Da qui la necessità di migliorare lo screening del disagio emotivo, in diversi momenti del percorso (“in particolare alla fine del trattamento e durante il follow-up, quando i sopravvissuti al cancro hanno meno contatti con il sistema sanitario”), considerando “l’assenza di predittori chiari e coerenti” della risposta psicologica alla malattia. Come chiarisce ancora Piattelli, “la comunicazione tra oncologo e paziente gioca un ruolo fondamentale.
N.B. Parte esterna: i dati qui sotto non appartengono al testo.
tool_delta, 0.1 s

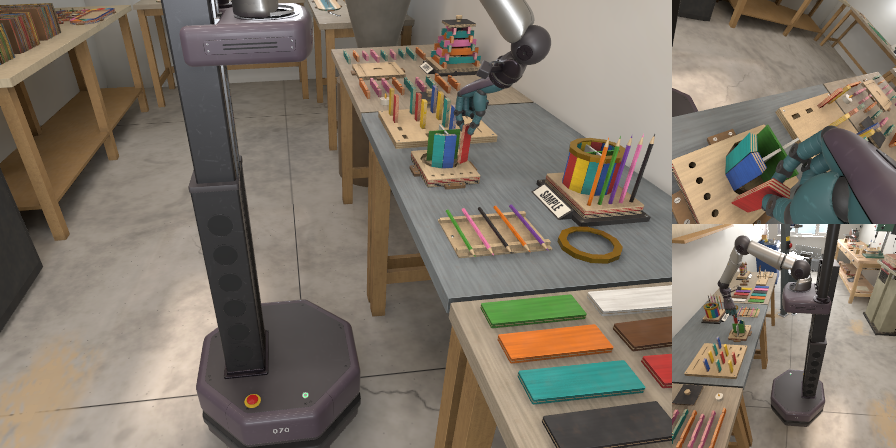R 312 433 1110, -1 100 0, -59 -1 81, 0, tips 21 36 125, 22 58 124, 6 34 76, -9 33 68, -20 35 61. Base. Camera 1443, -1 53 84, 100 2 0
Ci sono studi che hanno dimostrato come la migliore qualità dell’assistenza sanitaria ricevuta nel periodo post-trattamento, la maggiore presenza dello specialista a livello informativo e nella gestione dei sintomi e degli effetti collaterali delle terapie influenzino la gestione della paura di una recidiva”. Nel documento sono descritti i diversi interventi per cui vi è una documentata efficacia:
Quando tutto ciò non basta, va considerata la possibilità del supporto psicofarmacologico. “Questa necessità si manifesta nei casi più gravi o quando la persona che abbiamo di fronte soffre anche di una sindrome psichiatrica, che inficia o rende impossibili i trattamenti psicoterapici” precisa Alessio Simonetti, dirigente medico del servizio di psichiatria oncologica dell’IRCCS Fondazione Policlinico Universitario Agostino Gemelli di Roma. “Il disturbo depressivo maggiore e il disturbo dell’adattamento sono quelli che impattano maggiormente sulla vita di un paziente e possono anche aggravare la percezione del dolore postoperatorio e gli effetti collaterali della chemioterapia. Antidepressivi, ansiolitici e stabilizzatori dell’umore sono strumenti utili per migliorare la qualità della vita e l’aderenza terapeutica, a patto però che ci sia un corretto riconoscimento di queste patologie e un trattamento tempestivo”. Conclude Iannelli: “Un approccio integrato che combini supporto psicologico e psicofarmacologico, quando necessario, è fondamentale per migliorare la qualità della vita e l’aderenza terapeutica e aiuta a gestire l’impatto emotivo della malattia, contribuendo a evitare l’isolamento”.